Introducing New Members of the Faculty
To help introduce to the Cornell community the new members of the
university's faculty, the Cornell Chronicle is
publishing brief, new-faculty profiles each week
during the semester.
Anne M. Blackburn
Assistant professor, Asian studies
College: Arts and Sciences
Academic focus: History of Buddhism in Sri Lanka and Southeast Asia, with
particular attention to the 18th century and forward; Buddhism under colonialism;
Buddhist modernism; Buddhist education and formation of identity; and Buddhist
textual traditions in Sinhala and Pali.
Previous position: Associate professor, 2002, and assistant professor,
1996-2002; both at the University of South Carolina.

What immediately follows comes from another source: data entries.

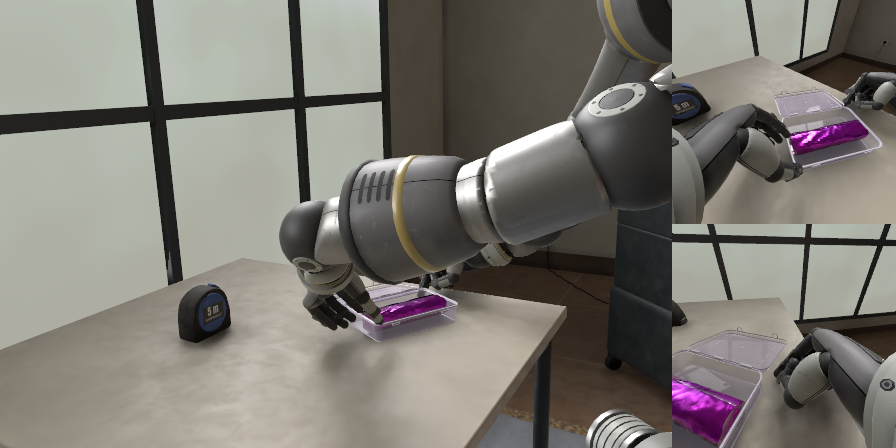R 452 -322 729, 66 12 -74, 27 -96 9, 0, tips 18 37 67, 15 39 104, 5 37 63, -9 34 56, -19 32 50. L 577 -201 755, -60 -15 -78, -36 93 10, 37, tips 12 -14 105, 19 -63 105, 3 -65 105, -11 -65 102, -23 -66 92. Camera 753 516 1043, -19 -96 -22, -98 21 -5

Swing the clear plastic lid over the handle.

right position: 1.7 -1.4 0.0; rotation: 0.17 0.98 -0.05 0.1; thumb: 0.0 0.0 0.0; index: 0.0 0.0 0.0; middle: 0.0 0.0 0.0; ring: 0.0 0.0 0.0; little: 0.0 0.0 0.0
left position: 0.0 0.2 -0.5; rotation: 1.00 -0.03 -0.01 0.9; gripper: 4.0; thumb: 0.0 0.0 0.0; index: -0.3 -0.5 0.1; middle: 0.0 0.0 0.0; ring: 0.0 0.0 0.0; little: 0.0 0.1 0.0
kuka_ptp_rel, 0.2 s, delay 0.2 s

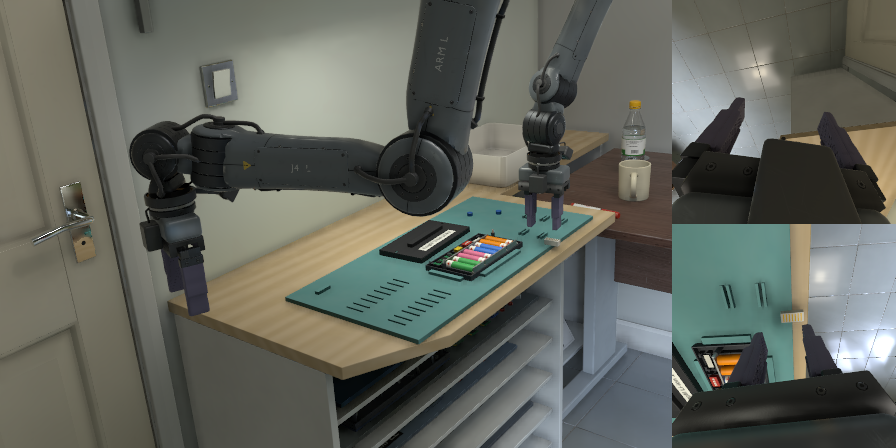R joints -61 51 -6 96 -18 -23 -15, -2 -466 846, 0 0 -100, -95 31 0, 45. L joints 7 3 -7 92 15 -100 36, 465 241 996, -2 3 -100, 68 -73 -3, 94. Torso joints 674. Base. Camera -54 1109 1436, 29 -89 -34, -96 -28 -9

Academic background: B.A., Asian studies, Swarthmore College, 1988;
M.A., religious studies, 1990, and Ph.D., history of religions/South Asia, 1996, both from
the University of Chicago.
Douglas Mao
Associate professor, English
College: Arts and Sciences
Academic focus: British and American poetry and fiction since about 1890;
interdisciplinary study of modernism; literary
theory; and gay, lesbian and bisexual studies. Current scholarship focuses on treatments
of aesthetic environment and human development in early 20th-century literature.
Previous position: Assistant professor, English,
Harvard University, 2000-02; assistant professor,
English, Princeton University, 1993-2000.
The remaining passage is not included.